The physical structures that Hameroff refers to are protein polymer tubes called microtubules, and amazingly, though they are thoroughly ubiquitous structures, appearing in every cell of our body, they were incognito until 1970. It seems we had been inadvertently dissolving them with a fixative (osmium tetroxide) used to prepare specimens for the electron microscope. (Don’t you wonder what else we may be dissolving?) Once we realized how to prepare cells without destroying microtubules, we began to see them everywhere we looked, and it dawned on us how important they are.
Cells are not the droopy “bags of watery enzymes” that scientists once imagined. They are given their shape by the cytoskeleton—a Tinkertoy scaffolding of protein tubes and connectors that organize the interiors of all living cells. The protein tubes in this cytoskeleton are called microtubules, cylindrical fibers that can be anywhere from tens of nanometers long during early assembly to meters long in the nerve axons of large animals.

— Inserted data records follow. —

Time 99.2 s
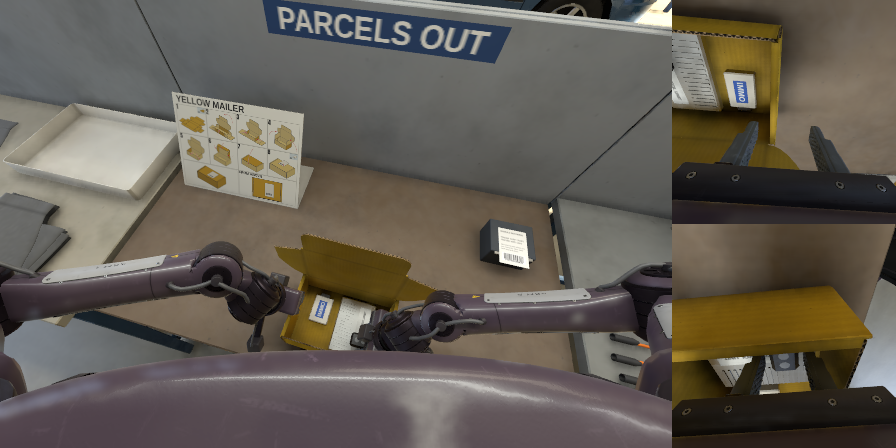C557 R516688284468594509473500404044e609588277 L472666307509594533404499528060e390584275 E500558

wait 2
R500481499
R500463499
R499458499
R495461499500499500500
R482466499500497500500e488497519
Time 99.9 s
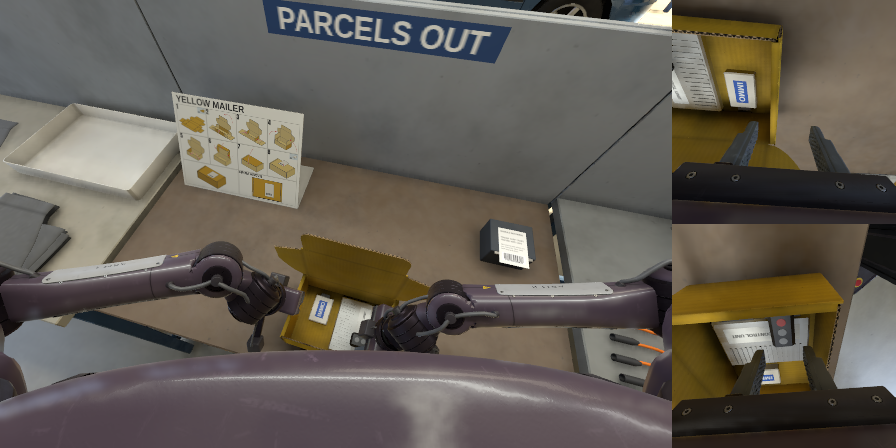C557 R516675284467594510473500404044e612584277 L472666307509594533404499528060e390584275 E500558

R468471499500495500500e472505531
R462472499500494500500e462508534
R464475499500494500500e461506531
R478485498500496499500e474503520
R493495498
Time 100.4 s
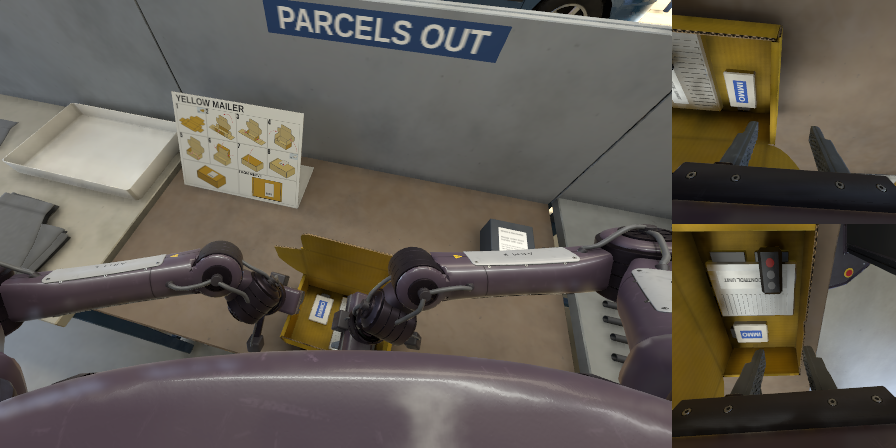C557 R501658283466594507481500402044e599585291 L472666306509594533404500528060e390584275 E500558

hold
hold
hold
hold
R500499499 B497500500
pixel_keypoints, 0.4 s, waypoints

Microtubules are one of those examples of nature’s geometric mantra repeated over and over. The building blocks of the microtubule are proteins called tubulin. Two varieties of tubulin, alpha and beta, self-assemble into dimers, which self-assemble end to end into long protein chains. These strands always group together in bundles of thirteen, forming a hollow cylinder made of protein. The cylinder’s strands are twisted clockwise like twine in a rope, so that when the microtubules are viewed in cross section, they look like a child’s pinwheel.

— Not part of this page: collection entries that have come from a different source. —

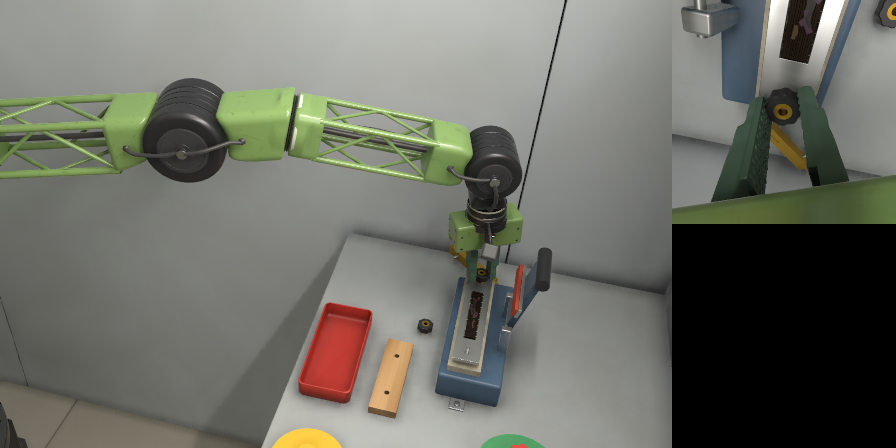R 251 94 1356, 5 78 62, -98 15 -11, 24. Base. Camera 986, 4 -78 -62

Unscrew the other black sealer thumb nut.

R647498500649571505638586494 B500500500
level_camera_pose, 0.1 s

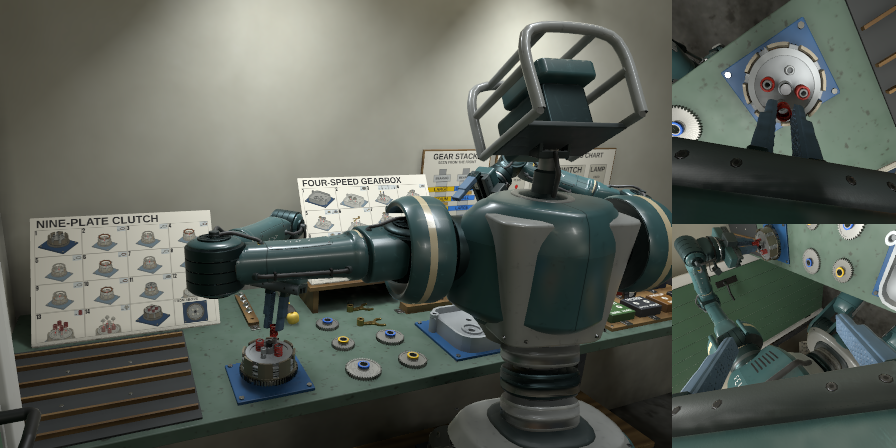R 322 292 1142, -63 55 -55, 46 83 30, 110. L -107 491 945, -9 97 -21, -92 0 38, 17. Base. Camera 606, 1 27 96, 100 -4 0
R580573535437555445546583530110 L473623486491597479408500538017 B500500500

Each cylinder sports protrusions along its length called microtubule associated proteins, or MAPS. Some MAPS are bridges connecting the tubules to one another, forming the 3-D lattice that gives the cell its shape. Other MAPS, such as dynein and kinesin, are sidearm proteins (contractile spurs) that can extend and contract. Moving like the legs of a centipede, they act in a coordinated way to pass cytoplasm (cell fluid) along the tubule in bucket-brigade style, or to move organelles from one part of the cell to another. The cell’s workers—chromosomes, nuclei, mitochondria, neurotransmitter synaptic vesicles, liposomes, phagosomes, granules, ribosomes, and the like—all ride the microtubule conveyor belt, meaning that microtubules are in on every just about every important cellular function you can think of.
Including reproduction. Remember those spindles forming and disappearing inside dividing cells in high school biology filmstrips? (I’m dating myself.) Those were microtu
bules helping to pull apart the doubling sets of chromosomes so that one cell could become two. Microtubules are also at work in cilia, the ubiquitous hairlike filaments that bacteria used to row themselves around your microscope slide. Cilia also line our mucous passages, and with the help of microtubules, they push materials up and down our body’s smallest corridors. It’s not an exaggeration to say that without microtubules, we wouldn’t be able to sense the world, swallow, grow, or, says Hameroff, remember our names.

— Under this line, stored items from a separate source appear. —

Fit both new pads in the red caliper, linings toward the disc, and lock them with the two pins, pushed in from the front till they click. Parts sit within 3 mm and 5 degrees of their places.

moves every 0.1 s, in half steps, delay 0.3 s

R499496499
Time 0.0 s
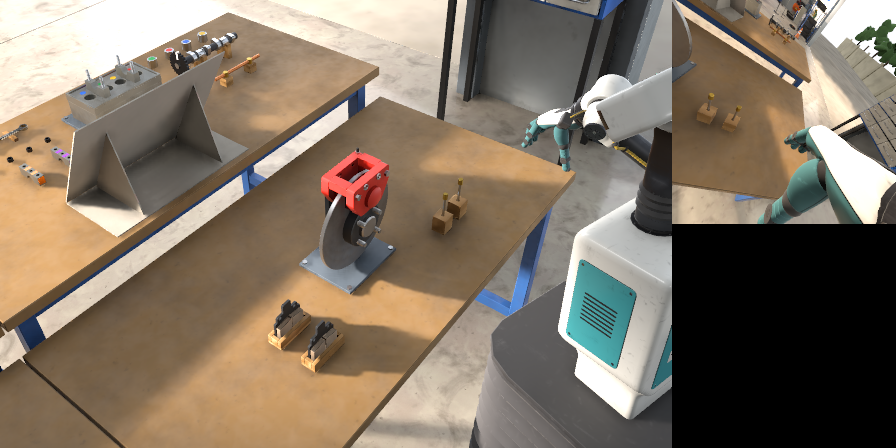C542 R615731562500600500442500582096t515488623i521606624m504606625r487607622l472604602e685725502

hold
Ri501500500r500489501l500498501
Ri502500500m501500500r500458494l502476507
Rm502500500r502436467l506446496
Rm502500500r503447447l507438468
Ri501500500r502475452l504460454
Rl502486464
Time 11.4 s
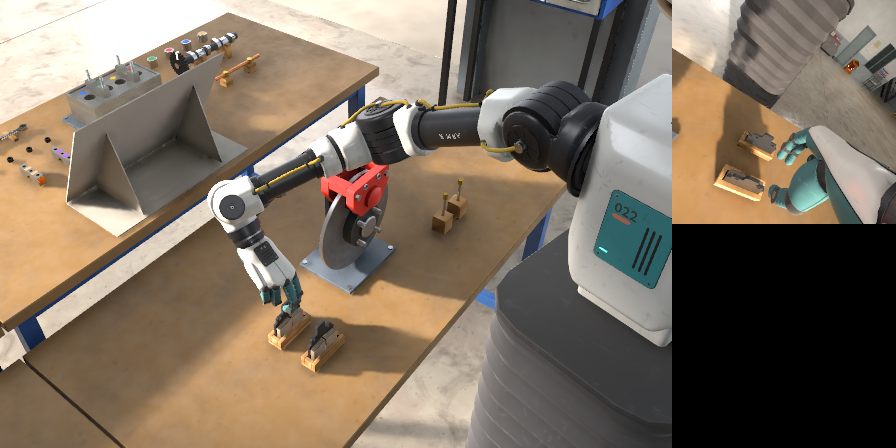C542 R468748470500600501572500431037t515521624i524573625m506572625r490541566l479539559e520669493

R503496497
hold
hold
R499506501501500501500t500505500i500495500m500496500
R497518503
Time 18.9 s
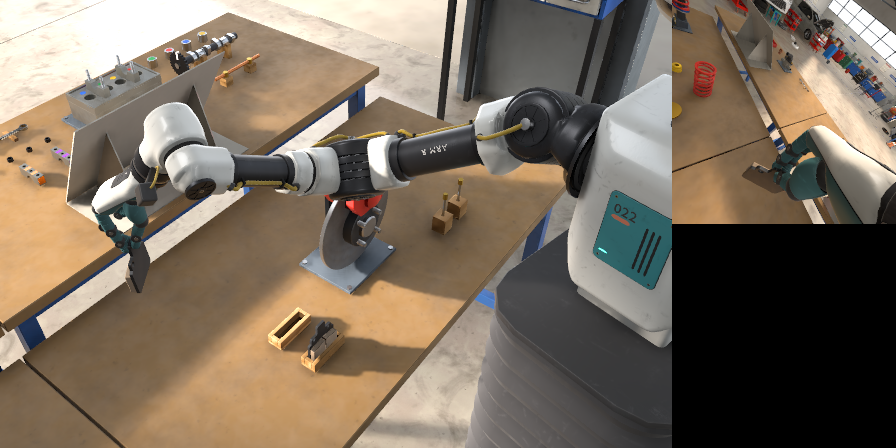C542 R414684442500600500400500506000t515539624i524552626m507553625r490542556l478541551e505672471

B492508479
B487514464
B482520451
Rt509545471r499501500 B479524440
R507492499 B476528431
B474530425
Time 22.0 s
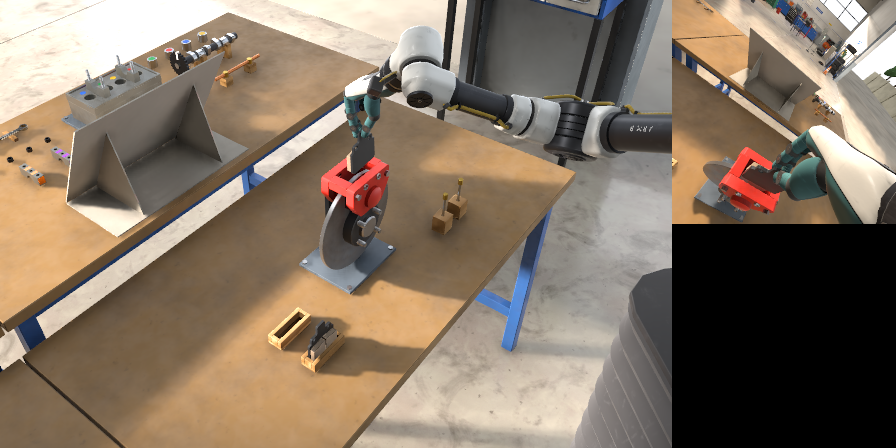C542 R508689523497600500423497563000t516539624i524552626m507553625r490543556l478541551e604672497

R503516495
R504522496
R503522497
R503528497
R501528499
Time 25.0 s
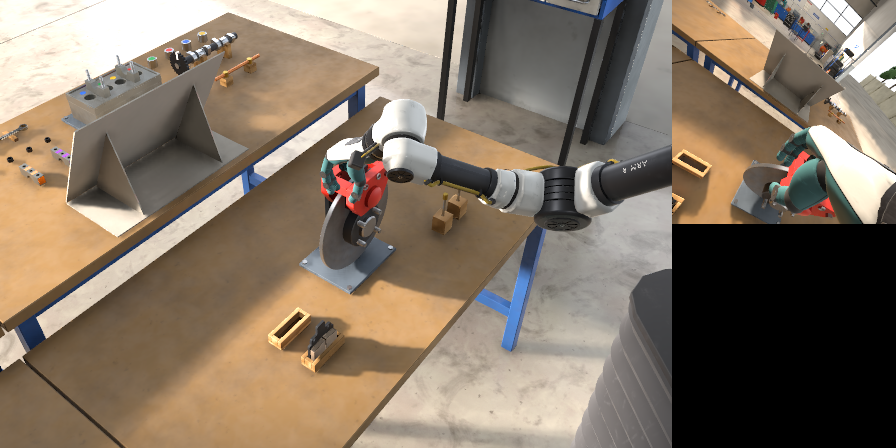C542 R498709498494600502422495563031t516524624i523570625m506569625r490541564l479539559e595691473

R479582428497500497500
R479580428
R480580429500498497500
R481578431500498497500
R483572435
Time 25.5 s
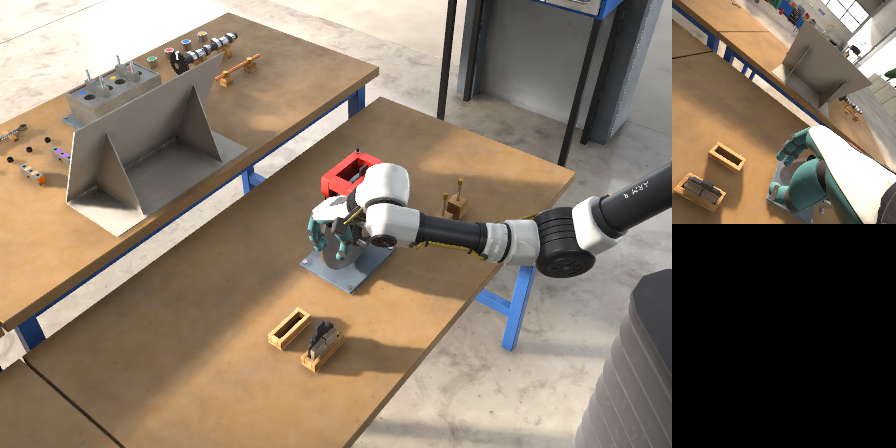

That’s because brain cells are also full of these microtubular nets. Here they are not only conveyor belt and scaffolding, but also the builders and regulators of synaptic connections called dendritic spines. (The same spines that Donald O. Hebb said are responsible for opening a “dialogue” between two neurons so that learning can occur.) Microtubule assemblies are also present along the entire length of the spindly axon, and their branches are plugged directly into the neuron’s all-important membrane and into organelles such as the soccer-ball-shaped clathrins at the end of the axon. These clathrins control the release of neurotransmitter chemicals, which swim across the synapse, delivering the neuron’s signals. (In this last function, the microtubule has its finger in the very important pie of thought and feeling.)